Despite the name, Enterprise Security still applies to small and medium sized businesses. Why would a small business invest in that kind of level of security? Simply because smaller businesses often depend on larger clients to keep them afloat, and those larger clients mandate security requirements to be met in order to do business with them and they’re willing to dispel with vendors that are not willing to meet those security requirements.
It could be a matter of getting that next big client or being able to stay in business, because your largest vendor is requiring that you have certain standards met and the reasoning is that a smaller company that does not invest in security becomes a weak point in the access chain to the larger company. So all a hacker has to do is find out who the larger companies’ partners are and target them. This has happened successfully countless times. So if you want to work with larger companies with strict security policies, you’re going to want to consider how it affects your risk management decisions as a small company and what kind of an investment you need to make in order to do business with companies that have these requirements.
One approach to doing that is to get ISO 27001 certified and even if you don’t want to do business with larger organizations that require compliance, there’s a lot to be said for just following a standard certification so that you’re using best practices and protecting your business. So even if you don’t go after the formal certification, try and follow those practices. Another approach is to follow NIST 800-171 practices which are extensive and cover all security surfaces. If you are a US Department of Defense contractor, you are required by contract to meet these requirements.

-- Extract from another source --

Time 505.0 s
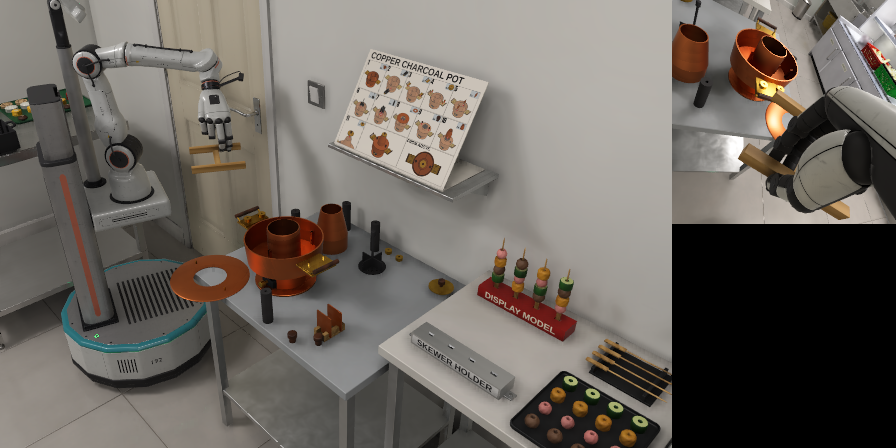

One example I constantly run into at Consul-vation is business insurance requirements. If you have ever had to apply for errors and omissions coverage for instance, which is also known as malpractice insurance or more recently, cybersecurity insurance, you find out quickly how many of your processes, especially those which make you vulnerable, need to be considered. A lot of service based organizations usually get this type of insurance. Getting this insurance requires filling out countless pages of questions where you have to talk about your security practices. How are you protecting your website? How are you protecting your data? Who has access to what? What measures do you have in place from backups to policies. Because these are potential risks that the insurance company is using to help measure what your risk level is and that’s what insurance companies do, right? They measure risk and then determine a premium based on that.

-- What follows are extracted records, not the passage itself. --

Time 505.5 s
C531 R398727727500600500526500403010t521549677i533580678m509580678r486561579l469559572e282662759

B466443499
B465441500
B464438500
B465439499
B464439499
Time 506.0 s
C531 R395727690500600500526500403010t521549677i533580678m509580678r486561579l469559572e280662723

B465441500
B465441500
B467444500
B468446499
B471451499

Very often, we see companies recognize the value of best practices when they start doing and going through these processes and like, “Oh, help us fill out this information because we don’t know the answers to these questions.” And then they realize, “Oh well, you know what, you are probably right–we should be doing these things.” This opens up a whole new world in terms of how they can start mitigating their risk and minimizing their exposure. The bottom line though is that if you want to do business with larger companies, you may need to modify your IT security approach to be a little bit more enterprise, even though you’re a small business. It comes down to what’s appropriate for the situation and what will help you get to the next level.